On Sun, Feb 05, 2023 at 05:18:08PM +1100, Finn Thain wrote:
That could be a bug I was chasing back in 2021 but never found. The mmap stressors in stress-ng were triggering a crash on a Mac Quadras, though only rarely. Sometimes it would run all day without a failure. Last year when I started using GCC 12 to build the kernel, I saw the same workload fail again but the failure mode had become a silent hang/livelock instead of the oopses I got with GCC 6. When I press the NMI button after the livelock I always see do_page_fault() in the backtrace. So I've been testing your patch. I've been running the same stress-ng reproducer for about 12 hours now with no failures which looks promising. In case that stress-ng testing is of use: Tested-by: Finn Thain <fthain@xxxxxxxxxxxxxx> BTW, how did you identify that bug in do_page_fault()? If its the same bug I was chasing, it could be an old one. The stress-ng logs I collected last year include a crash from a v4.14 build.
Went to reread the current state of mm/gup.c, decided to reread handle_mm_fault() and its callers, noticed fault_signal_pending() which hadn't been there back when I last crawled through that area, realized what it had replaced, went to check if everything had been converted (arch/um got missed, BTW). Noticed the difference between the architectures (the first hit was on alpha, without the "sod off to no_context if it's a user fault" logics, the last - xtensa, with it).
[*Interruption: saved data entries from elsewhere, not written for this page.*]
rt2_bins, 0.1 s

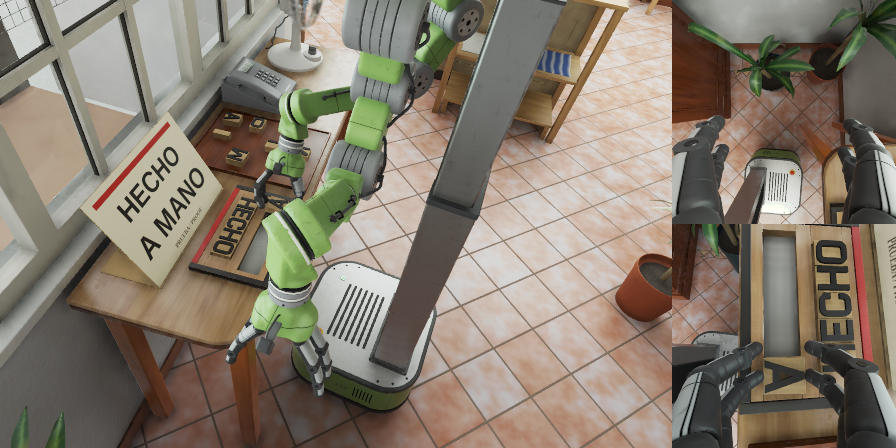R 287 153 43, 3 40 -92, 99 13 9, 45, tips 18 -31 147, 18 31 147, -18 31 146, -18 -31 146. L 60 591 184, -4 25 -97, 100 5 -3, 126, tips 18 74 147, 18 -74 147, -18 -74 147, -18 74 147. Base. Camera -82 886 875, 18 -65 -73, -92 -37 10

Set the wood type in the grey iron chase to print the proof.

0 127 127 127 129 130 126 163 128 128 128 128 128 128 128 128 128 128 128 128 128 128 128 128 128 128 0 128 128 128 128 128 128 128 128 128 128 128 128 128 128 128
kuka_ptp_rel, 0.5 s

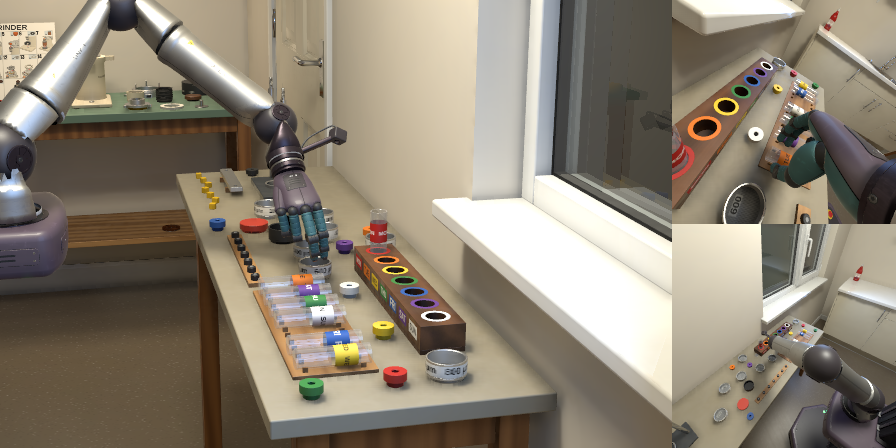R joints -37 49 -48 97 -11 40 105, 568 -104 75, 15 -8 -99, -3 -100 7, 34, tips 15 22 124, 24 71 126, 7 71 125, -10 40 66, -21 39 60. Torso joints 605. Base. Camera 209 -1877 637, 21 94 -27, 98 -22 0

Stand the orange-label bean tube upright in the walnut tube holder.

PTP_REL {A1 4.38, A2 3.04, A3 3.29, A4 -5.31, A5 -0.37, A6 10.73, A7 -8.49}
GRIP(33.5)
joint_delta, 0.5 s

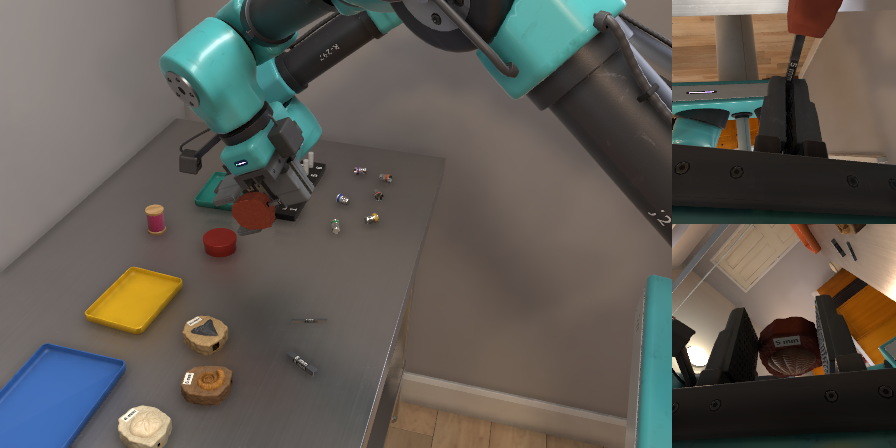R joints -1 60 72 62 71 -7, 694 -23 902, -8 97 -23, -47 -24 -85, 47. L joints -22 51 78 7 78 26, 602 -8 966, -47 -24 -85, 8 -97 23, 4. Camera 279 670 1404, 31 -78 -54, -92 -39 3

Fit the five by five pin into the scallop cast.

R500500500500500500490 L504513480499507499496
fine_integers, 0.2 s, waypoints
Checked the log for xtensa, found the commit from 2021 adding that part; looked on arm and arm64, found commits from 2017 doing the same thing, then, on x86, Linus' commit from 2014 adding the x86 counterpart... Figuring out what all of those had been for wasn't particularly hard, and it was easy to check which architectures still needed the same thing... BTW, since these patches would be much easier to backport than any unification work, I think the right thing to do would be to have further unification done on top of them.